Comment 296 for bug 532633

Revision history for this message
aodhagan (aodhagan) wrote : Re: [light-theme] please revert the order of the window controls back to "menu:minimize,maximize,close"

Honestly people. Really? This whole thread has devolved into watching a flock of birds peck at one another. Trying to belabor this process to death by having a running popularity contest of who likes what where won't convince anybody of anything. I would be willing to go out on a limb and suggest that everyone who has posted to this tread thinks the same thing now as before they posted.

I in fact have been employed within the field of human computer interaction. This type of change just really isn't that significant. It is annoying to relearn, but so is everything else ever so subtly different between any two systems. Haven't you ever sat down at a friends computer and felt the psychological discomfort that comes from having different programs installed, short-cuts in different locations, and configuration settings slightly different?

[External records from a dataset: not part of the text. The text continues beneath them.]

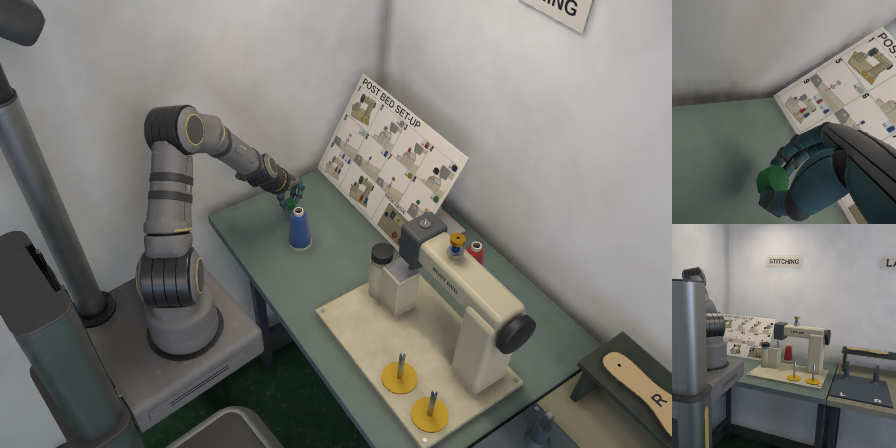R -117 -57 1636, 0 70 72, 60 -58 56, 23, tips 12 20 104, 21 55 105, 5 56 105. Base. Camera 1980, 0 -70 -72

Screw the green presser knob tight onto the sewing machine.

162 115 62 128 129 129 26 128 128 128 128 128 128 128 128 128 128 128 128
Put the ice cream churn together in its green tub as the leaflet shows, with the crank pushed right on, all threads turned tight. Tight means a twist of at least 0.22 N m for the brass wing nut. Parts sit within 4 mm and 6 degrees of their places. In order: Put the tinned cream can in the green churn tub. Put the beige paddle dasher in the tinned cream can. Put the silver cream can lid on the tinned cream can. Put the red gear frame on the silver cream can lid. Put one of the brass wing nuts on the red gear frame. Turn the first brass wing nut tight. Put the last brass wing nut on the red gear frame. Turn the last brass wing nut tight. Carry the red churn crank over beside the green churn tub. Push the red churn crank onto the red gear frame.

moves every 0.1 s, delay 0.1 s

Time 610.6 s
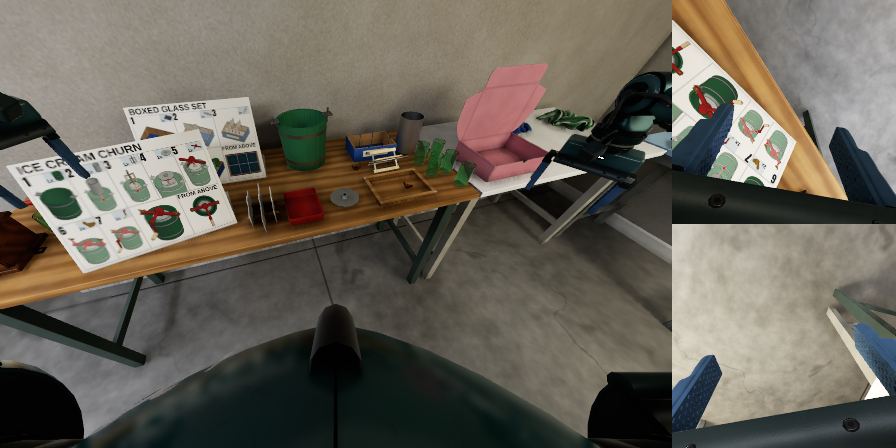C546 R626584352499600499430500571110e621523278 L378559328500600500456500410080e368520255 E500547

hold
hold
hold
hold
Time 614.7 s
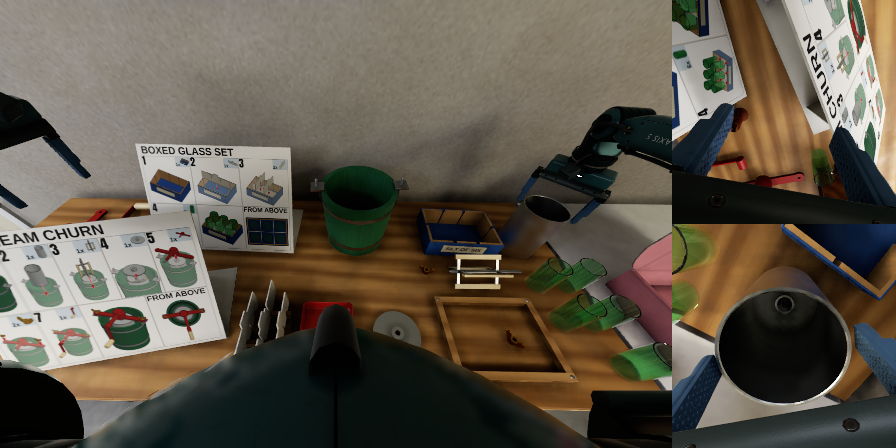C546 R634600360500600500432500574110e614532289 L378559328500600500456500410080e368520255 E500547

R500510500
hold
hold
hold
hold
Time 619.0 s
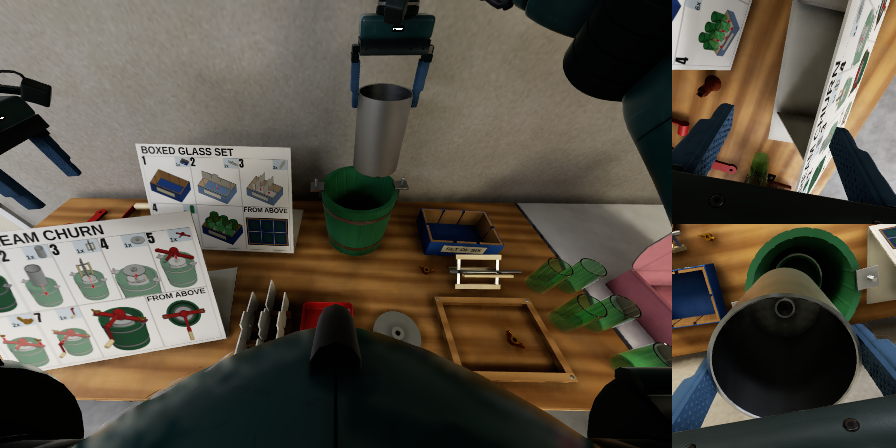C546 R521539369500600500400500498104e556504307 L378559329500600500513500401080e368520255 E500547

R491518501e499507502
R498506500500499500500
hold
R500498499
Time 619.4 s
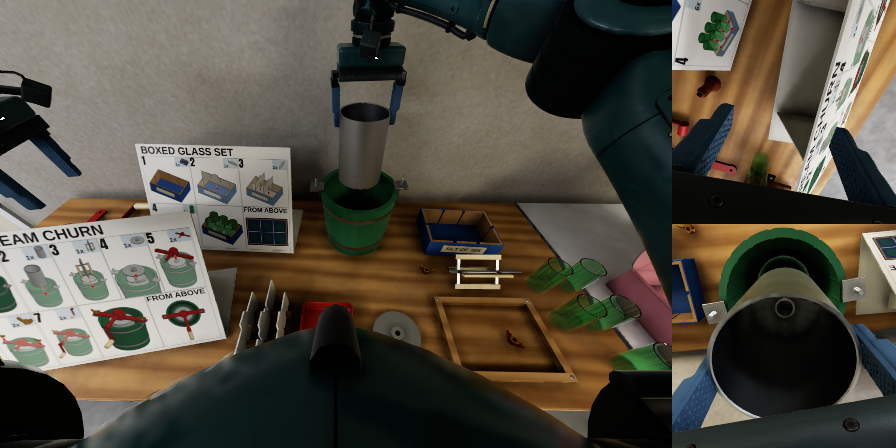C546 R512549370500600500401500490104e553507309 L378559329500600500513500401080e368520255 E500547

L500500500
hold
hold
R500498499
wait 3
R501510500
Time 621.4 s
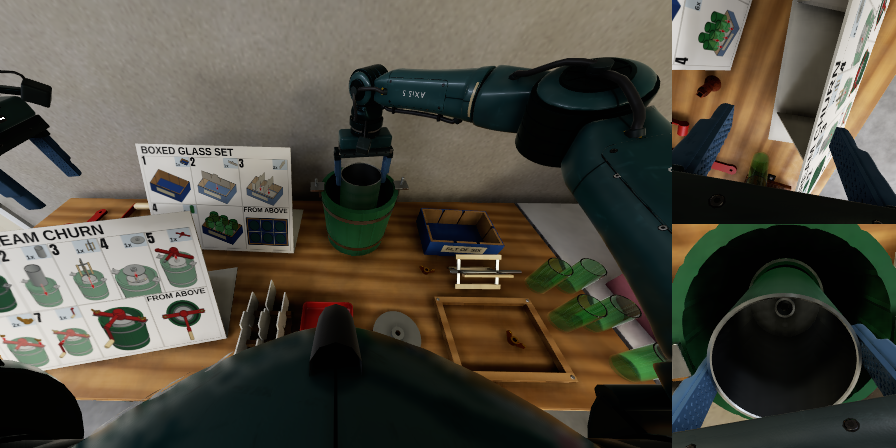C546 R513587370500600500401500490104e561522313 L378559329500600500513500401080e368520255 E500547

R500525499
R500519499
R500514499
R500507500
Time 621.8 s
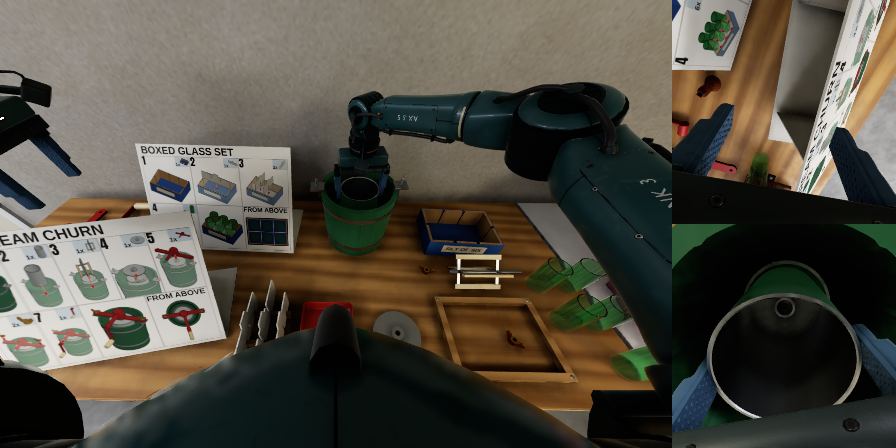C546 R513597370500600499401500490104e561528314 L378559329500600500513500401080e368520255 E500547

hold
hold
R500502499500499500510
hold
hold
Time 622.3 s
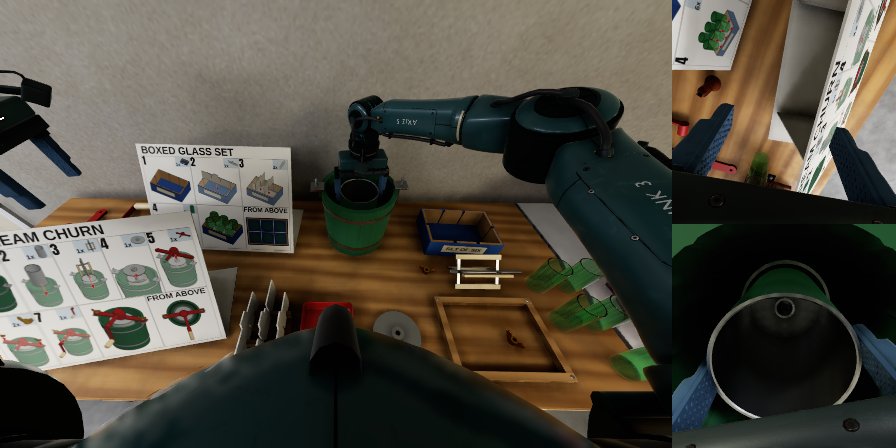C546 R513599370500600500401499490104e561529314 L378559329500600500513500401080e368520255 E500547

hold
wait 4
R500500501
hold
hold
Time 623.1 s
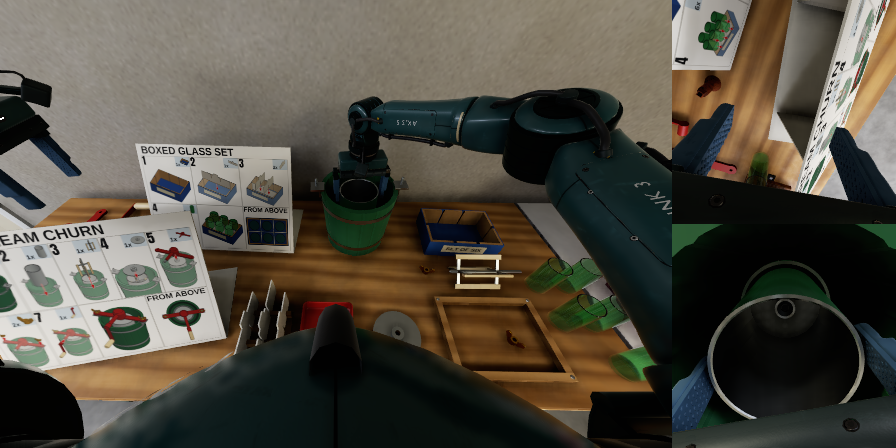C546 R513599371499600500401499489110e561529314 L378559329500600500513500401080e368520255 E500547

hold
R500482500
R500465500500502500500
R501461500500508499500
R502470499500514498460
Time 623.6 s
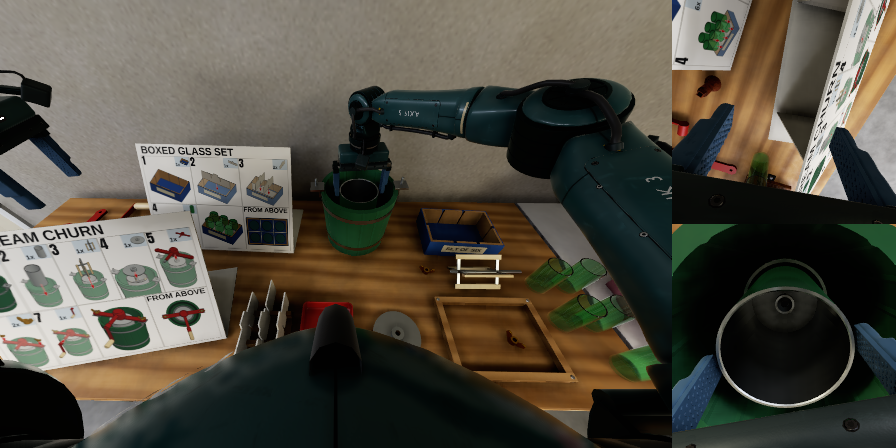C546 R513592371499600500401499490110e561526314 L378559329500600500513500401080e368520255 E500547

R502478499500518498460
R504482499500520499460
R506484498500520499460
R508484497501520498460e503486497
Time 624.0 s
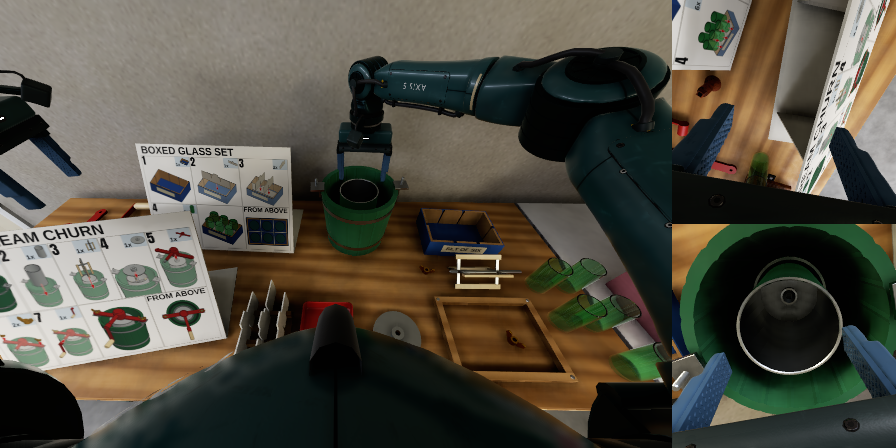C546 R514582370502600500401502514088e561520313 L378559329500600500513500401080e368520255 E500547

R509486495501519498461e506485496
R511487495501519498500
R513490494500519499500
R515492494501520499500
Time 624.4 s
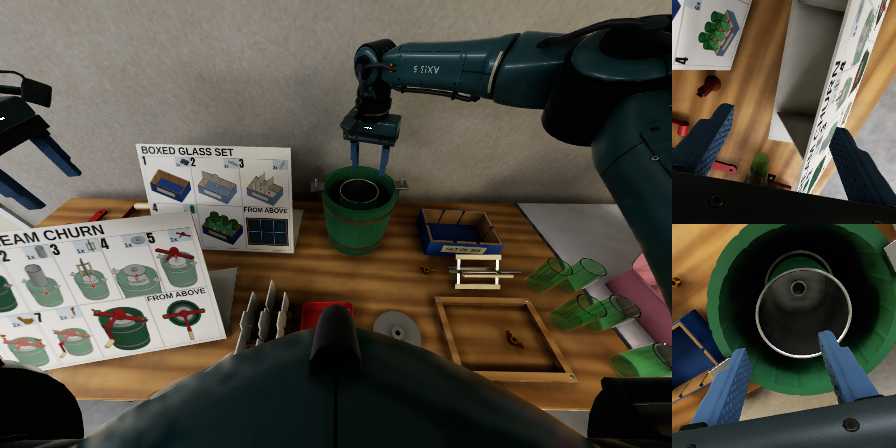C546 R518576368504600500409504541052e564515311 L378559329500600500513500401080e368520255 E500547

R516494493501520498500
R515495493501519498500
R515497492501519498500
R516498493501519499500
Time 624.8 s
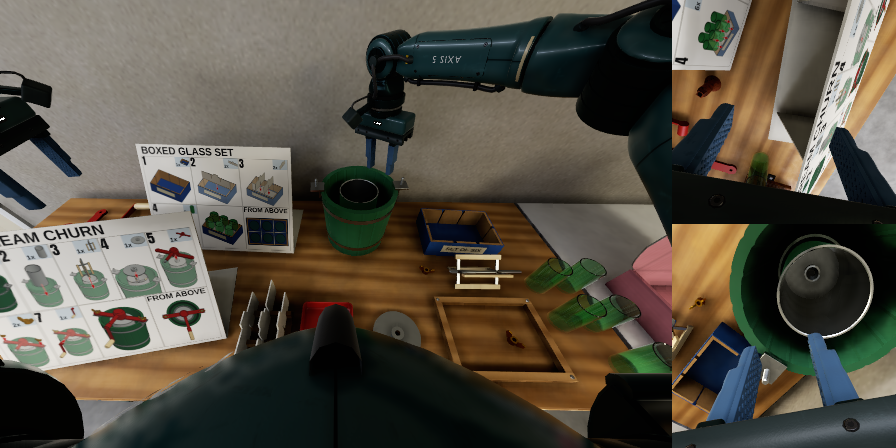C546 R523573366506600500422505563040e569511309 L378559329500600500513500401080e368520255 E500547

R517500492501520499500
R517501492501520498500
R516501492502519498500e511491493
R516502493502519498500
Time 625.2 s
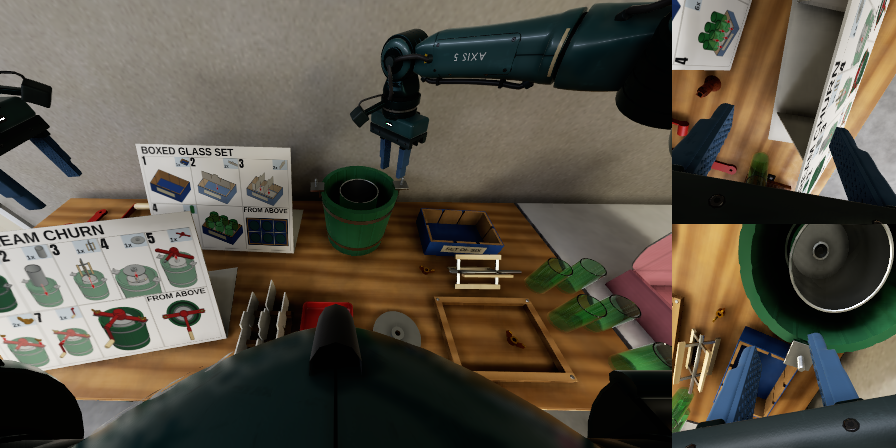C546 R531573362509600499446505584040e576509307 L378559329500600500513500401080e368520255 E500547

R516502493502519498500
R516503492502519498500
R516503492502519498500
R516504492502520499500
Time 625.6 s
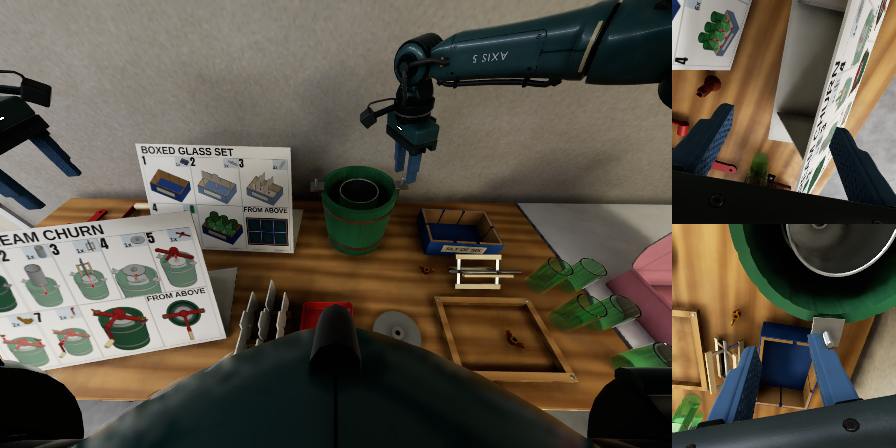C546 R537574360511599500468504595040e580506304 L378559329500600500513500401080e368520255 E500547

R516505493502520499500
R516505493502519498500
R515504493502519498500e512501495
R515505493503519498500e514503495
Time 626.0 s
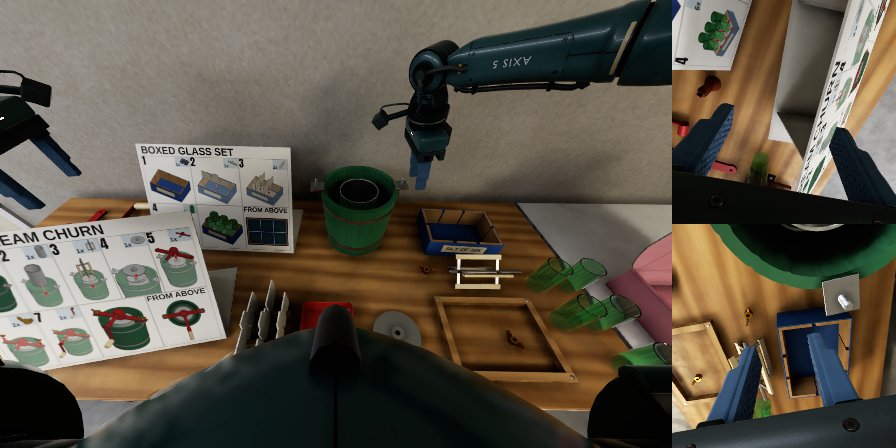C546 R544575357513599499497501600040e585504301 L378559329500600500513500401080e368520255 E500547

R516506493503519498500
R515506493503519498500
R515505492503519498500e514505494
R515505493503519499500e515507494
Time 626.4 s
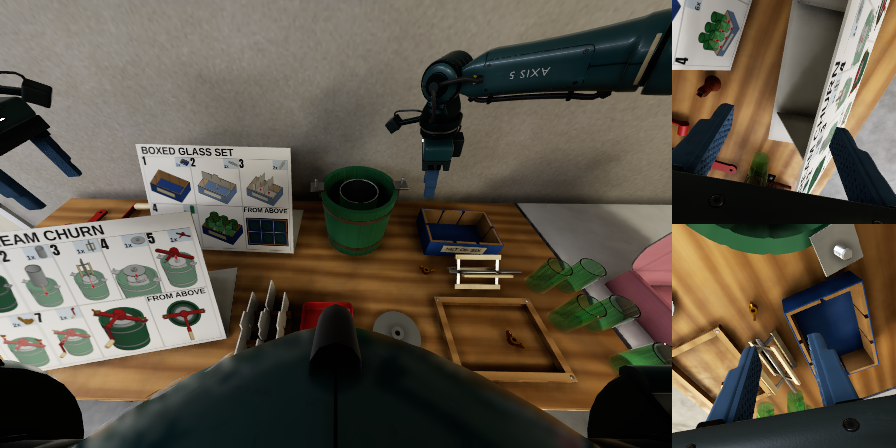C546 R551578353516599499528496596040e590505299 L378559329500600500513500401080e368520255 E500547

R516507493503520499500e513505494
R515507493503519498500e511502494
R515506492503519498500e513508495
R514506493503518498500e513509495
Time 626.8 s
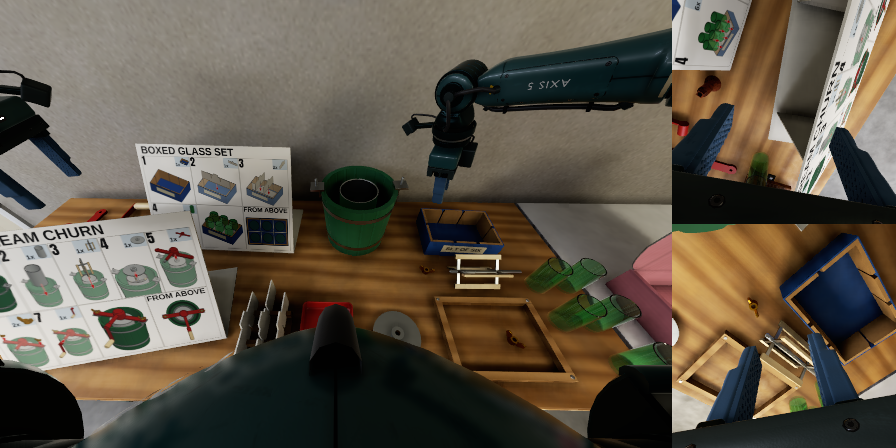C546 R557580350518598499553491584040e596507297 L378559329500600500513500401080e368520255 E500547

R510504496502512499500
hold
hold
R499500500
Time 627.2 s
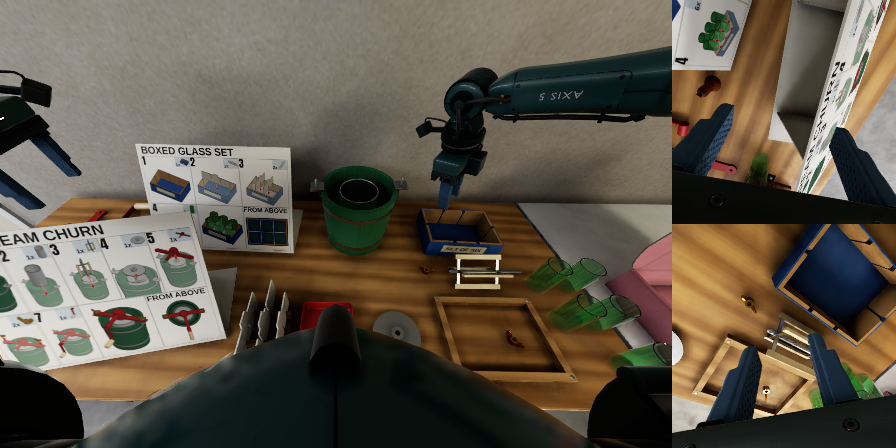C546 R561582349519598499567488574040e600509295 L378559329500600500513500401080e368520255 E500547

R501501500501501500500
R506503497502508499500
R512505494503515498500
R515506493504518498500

My hat's off to the whole Ubuntu community for building a hell of a system. My hat is off, and will remain so, to Mark S. for his generosity in funding Canonical and the Ubuntu community with his personal resources, including his time and his wealth. Show some gratitude and stop acting like my six year old.

Mark and the design team are making a tough call. That's what they do. That's why they are in the positions they inhabit. Even wolves and lions recognize that any group needs leaders. In the end, a committee creates excellent dialogue, but the chairperson has to make the decisions and live with the results.

My two cents suggest that the current position of the close button on the right side of the three windowing buttons 'feels' wrong. The buttons were kept in the same order as on the right, but simply moved to the left. Understanding the danger of using the same layout as Mac OS X, and the comments of copying and emulation that will undoubtably ensue, the close button seems to belong in the corner. However, its not my call. I love enough about Ubuntu not to get in a huff over one issue. If a persons commitment to something can't even weather one issue failing to meet expectations, then their commitment was zero anyway.

Thank you again to everybody who has worked so hard to make Lucid such a well developed system, especially those whose contributions have spanned not only this release, but all those that came before - those long hours of incremental improvement have made this a highly anticipated release in my Free Software experience.